Nos confrontamos entonces con la siguiente alternativa: o bien no tiene sentido
mandar el amor y así podemos dejar nuestra Biblia en un rincón; o bien decidimos
confiar en la Escritura y en la palabra cristiana. Si esto es así, sería necesario
encontrar una nueva manera de entender la palabra amar, de modo que ella adquiera
su verdadero sentido.
Niveles de amor
Hay una singular diversidad de sentidos de la palabra “amor”, lo cual a menudo
da lugar a confusiones. Cuando digo: “Amo el chocolate”, “amo el deporte”, “amo la
pintura de Van Gogh”, “amo a mi mujer” o “amo a Dios”, el verbo amar no tiene el
mismo sentido.
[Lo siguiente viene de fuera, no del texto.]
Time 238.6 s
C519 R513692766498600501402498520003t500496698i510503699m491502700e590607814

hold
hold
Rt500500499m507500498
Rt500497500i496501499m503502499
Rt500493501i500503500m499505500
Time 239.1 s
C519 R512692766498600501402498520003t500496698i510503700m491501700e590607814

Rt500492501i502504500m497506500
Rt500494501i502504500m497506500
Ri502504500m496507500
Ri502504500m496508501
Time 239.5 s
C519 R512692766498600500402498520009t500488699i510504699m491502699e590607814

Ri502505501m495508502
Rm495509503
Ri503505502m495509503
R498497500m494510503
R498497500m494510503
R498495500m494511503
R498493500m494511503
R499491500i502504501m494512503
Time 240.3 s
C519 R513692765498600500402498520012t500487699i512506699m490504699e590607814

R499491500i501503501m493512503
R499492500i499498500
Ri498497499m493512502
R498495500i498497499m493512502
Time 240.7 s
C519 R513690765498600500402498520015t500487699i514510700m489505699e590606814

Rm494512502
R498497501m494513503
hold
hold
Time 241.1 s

Se pueden distinguir entonces cuatro niveles de profundidad de esta
experiencia, que corresponden a cuatro dimensiones de la personalidad.
El primer nivel es el placer: amar es encontrar gusto, experimentar placer al estar
con una persona. El placer es una experiencia de armonía con el mundo o con el otro.
Pero tiene dos límites. Puede ser egocéntrico: es en mí, por mí, que siento placer,
sobre todo si lo busco por sí mismo. Y, además, puede ser superficial: podemos
experimentar placer mientras lo profundo del corazón permanece indiferente.
Si ahora pasamos de lo sentido a lo resentido, el amor puede ser una emoción,
es decir, una conmoción interna, un trastorno, un “delicioso estrépito”. La emoción es
más interior que el placer; puede disponerme a acoger al otro, puede ser, por ejemplo,
maravillarse de algo, pero lamentablemente descubrimos que siempre es efímera y
que también puede ser muy superficial. Se puede ir de emoción en emoción y no
cambiar, no dar pasos reales en la relación con el otro.
El tercer grado nos abre mucho más al otro: es el sentimiento. Es un apego, una
afección, una ternura. No es algo que brota sólo del placer, sino de la alegría. No es
sólo goce, sino regocijo por la presencia del otro, por el sonido de su voz, por la luz de
su mirada... Es algo aun más interior, pero también tiene sus límites. El sentimiento
también puede ser frágil, precario, inconstante. Del mismo modo como vino, puede
desaparecer, o incluso transformarse en su contrario, el odio. Tampoco puede ir muy
lejos en dirección hacia el otro. La búsqueda puede complacernos por nosotros
mismos. Recordando su juventud tumultuosa, San Agustín dirá: “Yo no amaba, sino
que amaba amar”.
Tenemos la intuición de que en el amor no somos sólo pasivos. El amor es
también del orden de la acción, del consentimiento al otro. Es compromiso de la
voluntad. Voluntad, ese será el cuarto término, el más interior, para explicar el
movimiento del amor. La voluntad es compromiso de todo el ser, es decisión puesta en
práctica. Es el corazón del amor. Cuando digo “voluntad” no pienso en voluntarismo,
es decir, en una voluntad curvada sobre sí misma o fríamente razonable. Comprendo
esta palabra como la puesta en ejecución del deseo. La voluntad es el deseo más la
decisión. Decisión de acordar prioridad al otro, de hacer todo para que él viva. Estos
cuatro grados no se oponen, pero el cuarto es el más determinante.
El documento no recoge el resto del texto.